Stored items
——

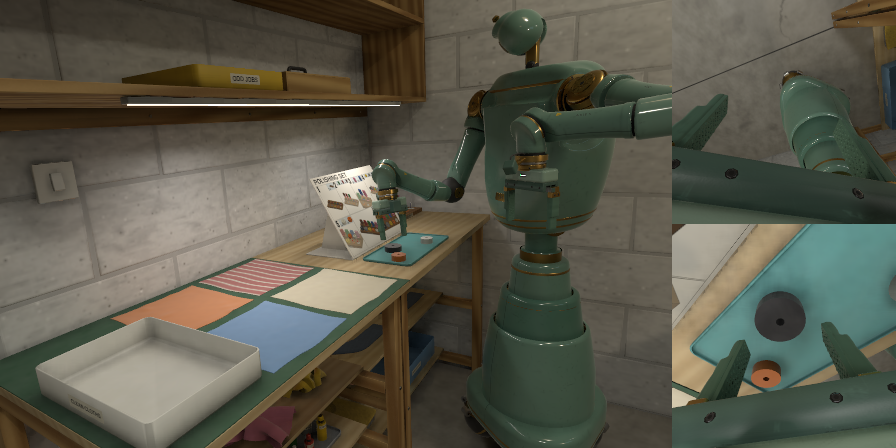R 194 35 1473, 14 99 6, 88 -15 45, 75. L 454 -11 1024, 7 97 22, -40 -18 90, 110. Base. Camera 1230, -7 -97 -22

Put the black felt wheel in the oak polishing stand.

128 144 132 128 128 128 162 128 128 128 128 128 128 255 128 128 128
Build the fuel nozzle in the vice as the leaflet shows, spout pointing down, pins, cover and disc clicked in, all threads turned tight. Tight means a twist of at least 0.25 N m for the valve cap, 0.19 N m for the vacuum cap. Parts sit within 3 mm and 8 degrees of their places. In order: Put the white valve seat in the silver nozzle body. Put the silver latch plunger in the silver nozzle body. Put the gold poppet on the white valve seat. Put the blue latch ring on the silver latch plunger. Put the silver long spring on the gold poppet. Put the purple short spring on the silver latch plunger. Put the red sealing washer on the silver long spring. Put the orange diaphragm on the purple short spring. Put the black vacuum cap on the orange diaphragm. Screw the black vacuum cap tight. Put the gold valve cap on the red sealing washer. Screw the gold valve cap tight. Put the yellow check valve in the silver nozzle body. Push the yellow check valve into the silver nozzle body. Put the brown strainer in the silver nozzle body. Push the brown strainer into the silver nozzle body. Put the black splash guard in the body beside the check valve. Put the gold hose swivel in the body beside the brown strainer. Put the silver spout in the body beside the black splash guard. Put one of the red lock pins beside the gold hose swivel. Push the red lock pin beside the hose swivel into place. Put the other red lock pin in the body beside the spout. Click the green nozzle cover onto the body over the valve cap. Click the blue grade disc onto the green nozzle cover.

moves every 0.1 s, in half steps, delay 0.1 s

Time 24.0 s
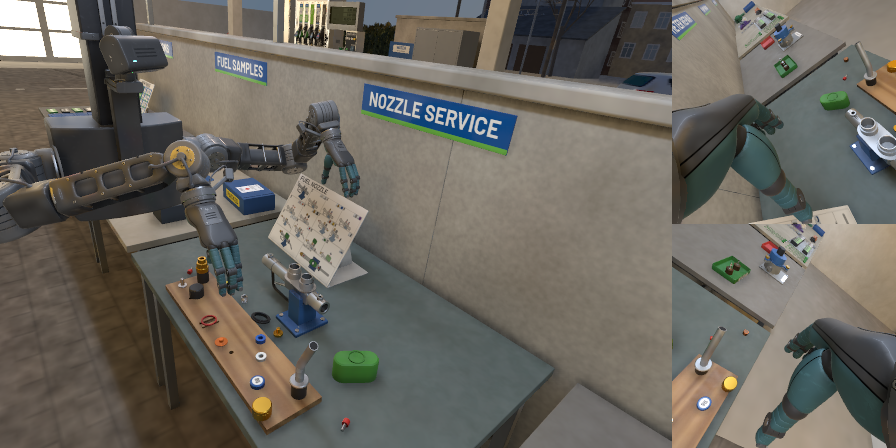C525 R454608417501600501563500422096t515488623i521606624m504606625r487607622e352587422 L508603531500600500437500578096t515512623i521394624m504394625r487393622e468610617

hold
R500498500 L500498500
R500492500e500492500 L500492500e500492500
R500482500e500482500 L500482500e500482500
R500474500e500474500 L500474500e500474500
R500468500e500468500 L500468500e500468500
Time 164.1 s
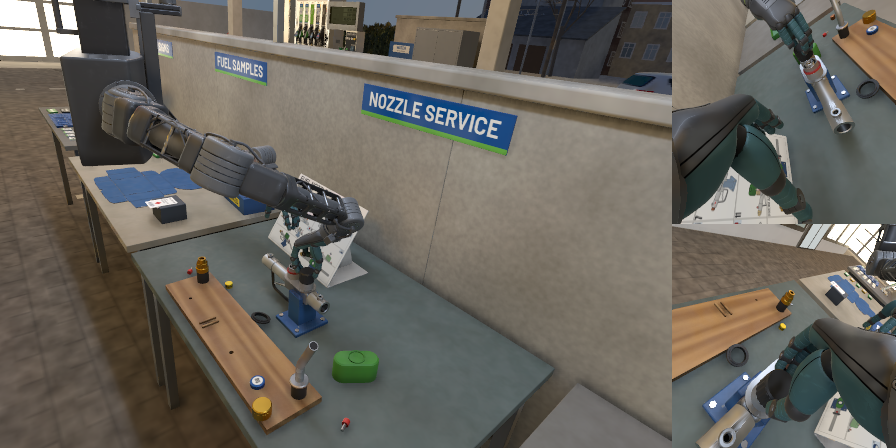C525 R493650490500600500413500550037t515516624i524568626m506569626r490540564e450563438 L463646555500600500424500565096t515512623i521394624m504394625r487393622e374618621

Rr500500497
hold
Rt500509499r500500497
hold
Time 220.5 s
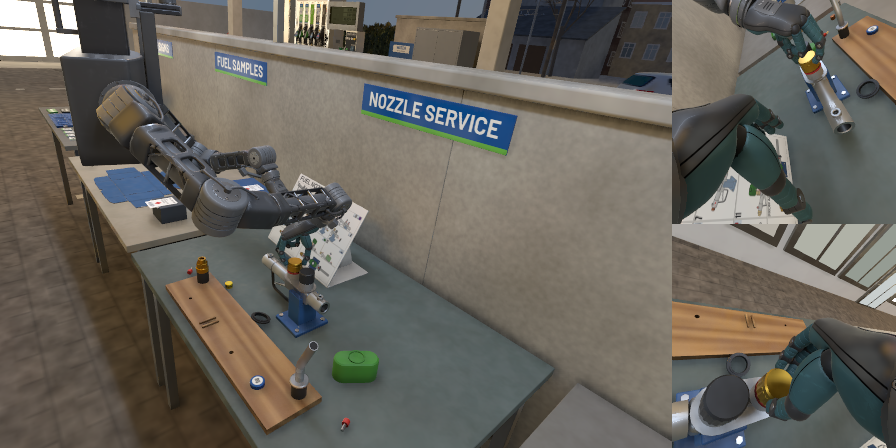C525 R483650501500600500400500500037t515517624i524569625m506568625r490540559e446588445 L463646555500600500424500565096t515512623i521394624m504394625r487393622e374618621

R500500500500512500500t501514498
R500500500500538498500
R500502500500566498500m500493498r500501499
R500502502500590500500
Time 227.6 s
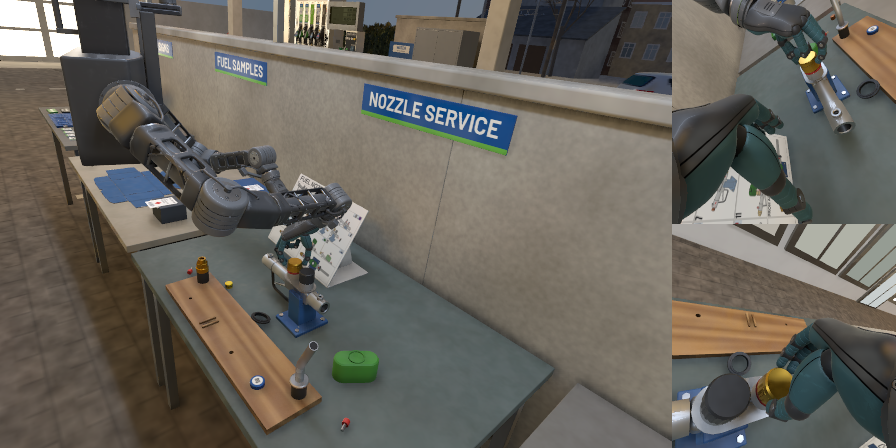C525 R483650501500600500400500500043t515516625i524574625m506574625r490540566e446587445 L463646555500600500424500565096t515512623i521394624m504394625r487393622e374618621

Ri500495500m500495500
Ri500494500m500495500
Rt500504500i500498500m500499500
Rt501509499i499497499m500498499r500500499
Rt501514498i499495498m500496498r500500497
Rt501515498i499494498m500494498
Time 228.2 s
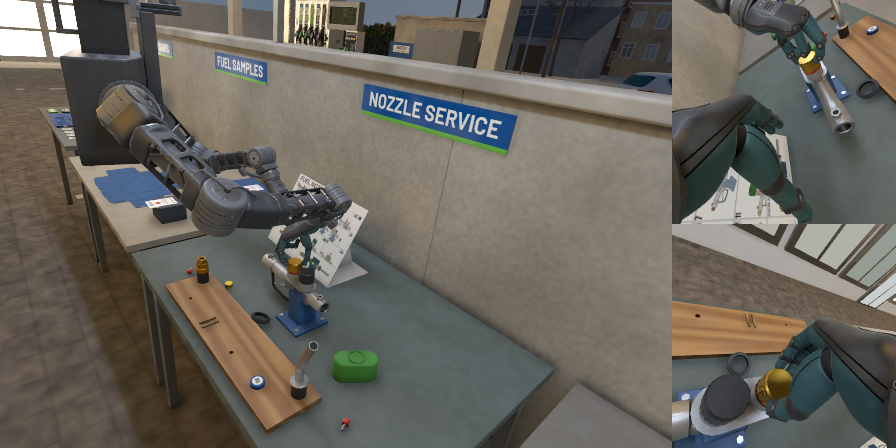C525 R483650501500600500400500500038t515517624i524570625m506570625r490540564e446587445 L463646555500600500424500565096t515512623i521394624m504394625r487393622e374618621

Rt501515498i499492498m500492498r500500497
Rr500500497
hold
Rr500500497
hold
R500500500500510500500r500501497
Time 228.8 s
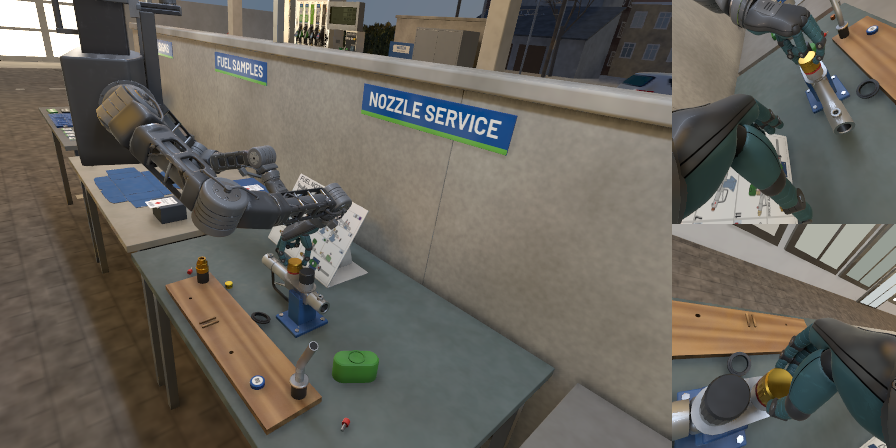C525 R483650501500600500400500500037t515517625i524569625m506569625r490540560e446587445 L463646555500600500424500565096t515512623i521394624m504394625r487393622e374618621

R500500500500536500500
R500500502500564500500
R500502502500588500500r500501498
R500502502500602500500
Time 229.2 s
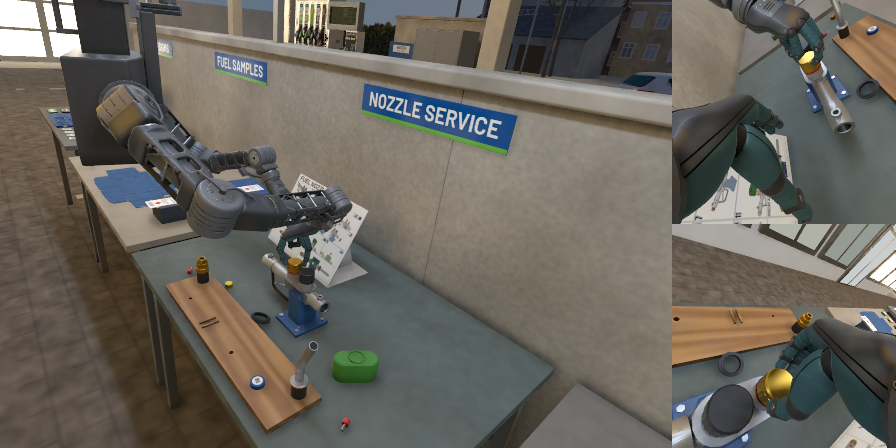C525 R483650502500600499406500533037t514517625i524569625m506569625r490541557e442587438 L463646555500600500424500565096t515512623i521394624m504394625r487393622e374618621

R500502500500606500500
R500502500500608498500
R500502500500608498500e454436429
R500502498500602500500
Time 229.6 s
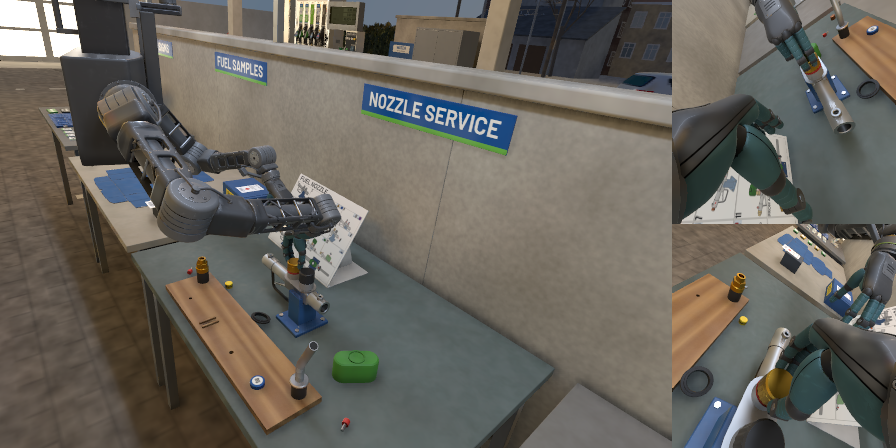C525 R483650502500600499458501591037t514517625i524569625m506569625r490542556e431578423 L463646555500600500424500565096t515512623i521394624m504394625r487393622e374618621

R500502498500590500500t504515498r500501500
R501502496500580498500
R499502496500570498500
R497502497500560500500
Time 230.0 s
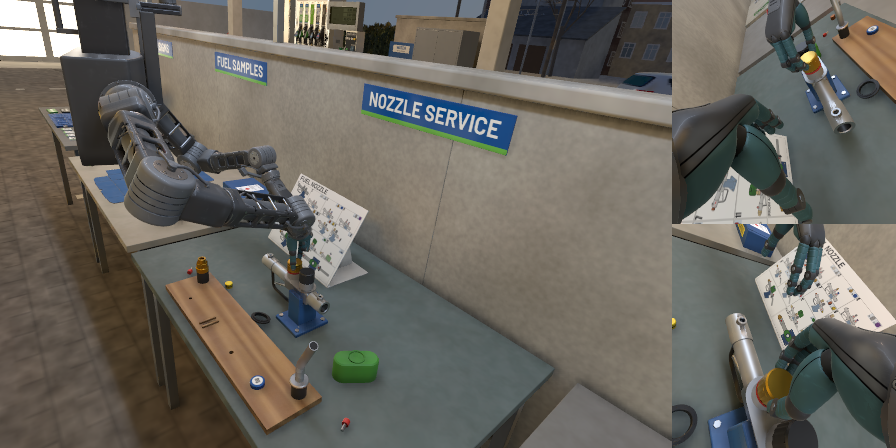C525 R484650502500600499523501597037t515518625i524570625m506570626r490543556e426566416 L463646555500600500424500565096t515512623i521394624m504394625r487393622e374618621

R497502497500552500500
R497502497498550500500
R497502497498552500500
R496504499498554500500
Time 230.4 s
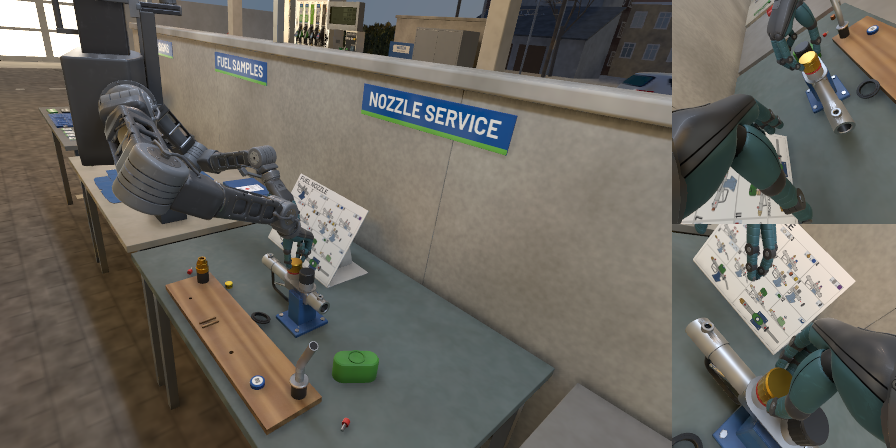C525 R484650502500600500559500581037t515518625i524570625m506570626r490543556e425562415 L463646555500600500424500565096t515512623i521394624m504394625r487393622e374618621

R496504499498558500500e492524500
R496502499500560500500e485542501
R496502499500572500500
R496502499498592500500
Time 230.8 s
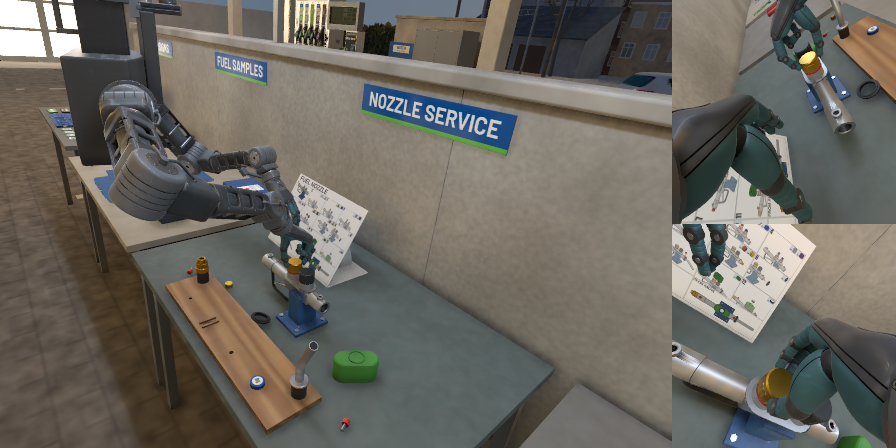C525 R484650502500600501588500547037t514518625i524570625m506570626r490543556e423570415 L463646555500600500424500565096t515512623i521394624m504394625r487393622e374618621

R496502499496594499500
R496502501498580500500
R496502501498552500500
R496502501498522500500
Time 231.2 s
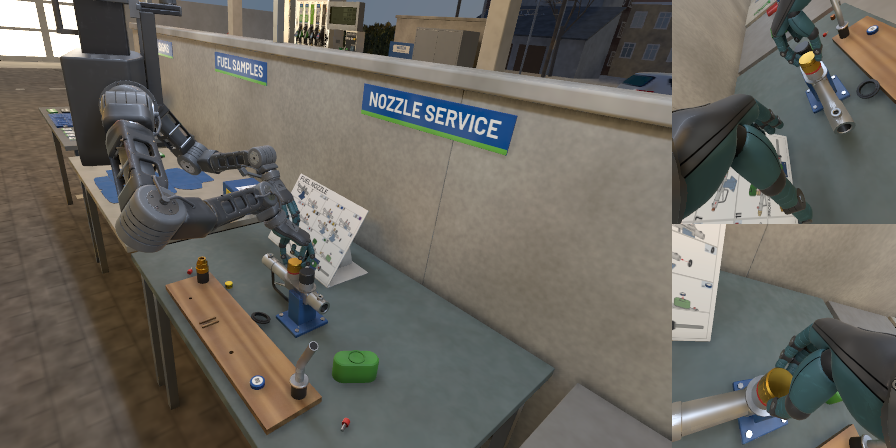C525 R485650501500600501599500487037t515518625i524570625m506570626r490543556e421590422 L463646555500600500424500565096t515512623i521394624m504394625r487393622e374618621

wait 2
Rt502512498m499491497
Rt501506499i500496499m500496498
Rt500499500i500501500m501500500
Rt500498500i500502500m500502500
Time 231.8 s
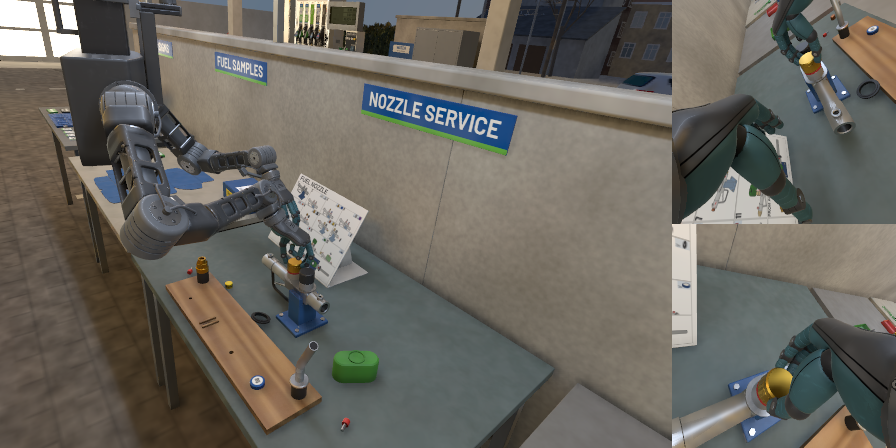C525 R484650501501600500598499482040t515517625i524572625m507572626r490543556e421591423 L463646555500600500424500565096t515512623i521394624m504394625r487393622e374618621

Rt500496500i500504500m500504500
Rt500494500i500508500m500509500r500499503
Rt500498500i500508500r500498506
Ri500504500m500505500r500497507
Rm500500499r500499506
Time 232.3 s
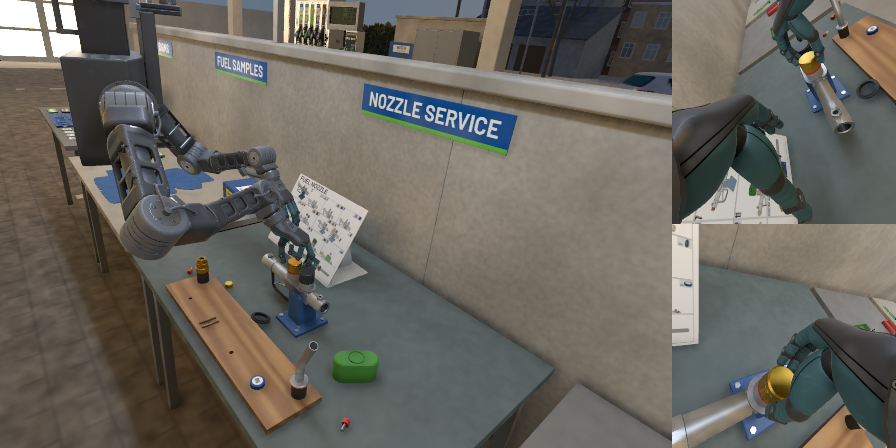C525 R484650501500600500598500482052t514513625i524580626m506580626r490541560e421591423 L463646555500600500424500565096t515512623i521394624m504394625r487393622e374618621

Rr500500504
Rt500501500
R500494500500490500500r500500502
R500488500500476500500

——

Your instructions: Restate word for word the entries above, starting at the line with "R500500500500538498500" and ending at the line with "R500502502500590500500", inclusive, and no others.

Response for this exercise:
R500500500500538498500
R500502500500566498500m500493498r500501499
R500502502500590500500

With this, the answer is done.